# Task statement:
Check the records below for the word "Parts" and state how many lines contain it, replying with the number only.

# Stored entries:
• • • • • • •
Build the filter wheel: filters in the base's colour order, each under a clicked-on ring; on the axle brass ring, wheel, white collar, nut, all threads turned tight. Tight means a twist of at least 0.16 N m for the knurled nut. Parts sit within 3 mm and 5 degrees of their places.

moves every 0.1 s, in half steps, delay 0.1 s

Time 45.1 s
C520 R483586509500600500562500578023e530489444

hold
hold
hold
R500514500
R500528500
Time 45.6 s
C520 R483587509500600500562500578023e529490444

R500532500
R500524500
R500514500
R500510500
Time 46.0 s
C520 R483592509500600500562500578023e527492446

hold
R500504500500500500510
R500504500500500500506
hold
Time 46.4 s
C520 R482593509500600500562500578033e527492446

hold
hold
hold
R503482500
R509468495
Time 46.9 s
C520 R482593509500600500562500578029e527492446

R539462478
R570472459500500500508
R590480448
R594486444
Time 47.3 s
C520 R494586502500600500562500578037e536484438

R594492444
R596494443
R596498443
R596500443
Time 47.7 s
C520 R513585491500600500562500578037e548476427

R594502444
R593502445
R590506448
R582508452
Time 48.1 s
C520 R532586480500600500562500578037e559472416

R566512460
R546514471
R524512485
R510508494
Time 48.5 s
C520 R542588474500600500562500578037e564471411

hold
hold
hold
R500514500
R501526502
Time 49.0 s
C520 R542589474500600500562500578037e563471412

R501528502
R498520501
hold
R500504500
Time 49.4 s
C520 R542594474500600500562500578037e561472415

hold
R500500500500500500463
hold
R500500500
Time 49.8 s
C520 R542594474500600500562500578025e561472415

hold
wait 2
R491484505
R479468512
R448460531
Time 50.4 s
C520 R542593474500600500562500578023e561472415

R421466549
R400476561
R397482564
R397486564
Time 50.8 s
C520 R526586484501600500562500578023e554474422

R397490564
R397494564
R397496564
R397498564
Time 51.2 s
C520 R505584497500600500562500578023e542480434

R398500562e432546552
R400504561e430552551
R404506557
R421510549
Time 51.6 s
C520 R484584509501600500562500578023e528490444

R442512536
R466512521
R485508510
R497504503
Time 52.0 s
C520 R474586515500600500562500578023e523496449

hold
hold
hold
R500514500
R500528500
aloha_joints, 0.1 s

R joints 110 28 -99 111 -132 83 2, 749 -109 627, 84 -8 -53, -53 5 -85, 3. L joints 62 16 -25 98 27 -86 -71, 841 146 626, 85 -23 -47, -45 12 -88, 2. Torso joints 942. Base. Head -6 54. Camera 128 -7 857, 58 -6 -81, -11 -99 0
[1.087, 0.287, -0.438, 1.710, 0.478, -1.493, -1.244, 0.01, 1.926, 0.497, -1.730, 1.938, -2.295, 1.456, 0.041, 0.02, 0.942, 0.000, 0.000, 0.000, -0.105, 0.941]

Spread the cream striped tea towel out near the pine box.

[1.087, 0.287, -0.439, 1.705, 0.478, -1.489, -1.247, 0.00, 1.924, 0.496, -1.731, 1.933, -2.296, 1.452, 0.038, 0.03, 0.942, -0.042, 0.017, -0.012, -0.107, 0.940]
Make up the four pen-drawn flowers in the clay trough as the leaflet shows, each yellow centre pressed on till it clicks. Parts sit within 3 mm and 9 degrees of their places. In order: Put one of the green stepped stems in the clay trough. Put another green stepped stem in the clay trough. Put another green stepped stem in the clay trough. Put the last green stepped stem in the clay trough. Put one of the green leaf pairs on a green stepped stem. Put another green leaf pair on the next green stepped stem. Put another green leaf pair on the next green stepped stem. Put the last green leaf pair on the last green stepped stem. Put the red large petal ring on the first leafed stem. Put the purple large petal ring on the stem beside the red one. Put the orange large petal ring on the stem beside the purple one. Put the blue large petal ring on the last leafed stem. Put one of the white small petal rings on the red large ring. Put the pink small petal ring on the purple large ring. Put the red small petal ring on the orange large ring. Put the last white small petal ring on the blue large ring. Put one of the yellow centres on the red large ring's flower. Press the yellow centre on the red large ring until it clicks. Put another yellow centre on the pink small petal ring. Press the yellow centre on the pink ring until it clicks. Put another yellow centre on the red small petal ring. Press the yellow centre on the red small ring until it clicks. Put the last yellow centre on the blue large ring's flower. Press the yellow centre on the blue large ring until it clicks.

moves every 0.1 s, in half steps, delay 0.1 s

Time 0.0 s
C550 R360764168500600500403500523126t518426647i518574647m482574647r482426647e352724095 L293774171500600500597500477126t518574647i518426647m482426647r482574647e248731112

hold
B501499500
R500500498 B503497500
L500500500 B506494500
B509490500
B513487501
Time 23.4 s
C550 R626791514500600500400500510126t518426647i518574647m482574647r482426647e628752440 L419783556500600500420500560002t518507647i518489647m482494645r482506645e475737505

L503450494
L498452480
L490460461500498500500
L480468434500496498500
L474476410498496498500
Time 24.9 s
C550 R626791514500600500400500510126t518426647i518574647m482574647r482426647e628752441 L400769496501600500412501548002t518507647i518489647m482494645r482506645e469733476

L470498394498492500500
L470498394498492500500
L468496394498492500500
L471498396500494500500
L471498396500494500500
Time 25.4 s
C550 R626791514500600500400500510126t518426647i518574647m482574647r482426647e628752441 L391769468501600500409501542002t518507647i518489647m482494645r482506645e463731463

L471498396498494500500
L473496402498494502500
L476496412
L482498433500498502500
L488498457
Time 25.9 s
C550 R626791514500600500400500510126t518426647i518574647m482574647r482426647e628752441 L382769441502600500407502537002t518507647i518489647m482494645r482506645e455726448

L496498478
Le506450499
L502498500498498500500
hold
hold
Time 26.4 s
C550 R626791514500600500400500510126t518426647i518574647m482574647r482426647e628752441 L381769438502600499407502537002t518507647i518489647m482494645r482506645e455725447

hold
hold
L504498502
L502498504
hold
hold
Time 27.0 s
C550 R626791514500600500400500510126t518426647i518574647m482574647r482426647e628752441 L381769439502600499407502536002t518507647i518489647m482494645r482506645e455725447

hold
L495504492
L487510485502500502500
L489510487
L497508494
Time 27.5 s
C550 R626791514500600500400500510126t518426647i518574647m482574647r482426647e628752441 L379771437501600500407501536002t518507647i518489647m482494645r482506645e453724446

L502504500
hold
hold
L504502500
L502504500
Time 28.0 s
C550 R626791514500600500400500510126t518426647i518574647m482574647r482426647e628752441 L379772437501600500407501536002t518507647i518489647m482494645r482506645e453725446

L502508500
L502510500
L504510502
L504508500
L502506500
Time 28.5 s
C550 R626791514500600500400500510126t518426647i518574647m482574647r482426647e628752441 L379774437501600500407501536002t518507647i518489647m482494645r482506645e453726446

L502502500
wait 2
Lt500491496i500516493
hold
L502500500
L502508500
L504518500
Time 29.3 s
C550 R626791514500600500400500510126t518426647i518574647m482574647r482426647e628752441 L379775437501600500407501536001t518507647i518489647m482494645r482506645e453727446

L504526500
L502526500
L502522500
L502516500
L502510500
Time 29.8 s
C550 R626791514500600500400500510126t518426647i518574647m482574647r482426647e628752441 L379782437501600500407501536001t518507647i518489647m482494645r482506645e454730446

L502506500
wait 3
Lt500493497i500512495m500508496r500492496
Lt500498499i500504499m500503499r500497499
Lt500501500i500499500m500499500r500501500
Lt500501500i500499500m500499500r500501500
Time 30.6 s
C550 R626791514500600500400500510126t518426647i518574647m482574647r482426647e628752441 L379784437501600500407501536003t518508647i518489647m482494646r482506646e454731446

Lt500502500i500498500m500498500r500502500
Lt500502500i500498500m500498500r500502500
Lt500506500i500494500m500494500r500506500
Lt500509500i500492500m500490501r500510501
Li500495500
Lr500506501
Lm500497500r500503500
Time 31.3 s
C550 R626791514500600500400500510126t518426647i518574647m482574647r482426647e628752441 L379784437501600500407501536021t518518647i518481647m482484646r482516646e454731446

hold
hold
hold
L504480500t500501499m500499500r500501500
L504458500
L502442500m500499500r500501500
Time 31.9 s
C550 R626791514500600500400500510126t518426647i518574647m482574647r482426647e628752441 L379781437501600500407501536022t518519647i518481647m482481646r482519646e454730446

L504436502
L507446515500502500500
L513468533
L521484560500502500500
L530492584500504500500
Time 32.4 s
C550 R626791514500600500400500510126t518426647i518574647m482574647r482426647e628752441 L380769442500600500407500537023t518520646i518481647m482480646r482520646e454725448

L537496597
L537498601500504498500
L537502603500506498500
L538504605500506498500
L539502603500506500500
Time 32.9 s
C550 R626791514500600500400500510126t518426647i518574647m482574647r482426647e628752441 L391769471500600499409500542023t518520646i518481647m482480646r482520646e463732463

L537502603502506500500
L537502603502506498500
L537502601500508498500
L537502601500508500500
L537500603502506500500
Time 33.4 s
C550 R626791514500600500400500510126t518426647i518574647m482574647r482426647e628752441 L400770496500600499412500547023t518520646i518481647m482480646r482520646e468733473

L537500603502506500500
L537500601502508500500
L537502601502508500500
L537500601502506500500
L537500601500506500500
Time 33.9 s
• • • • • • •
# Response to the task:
2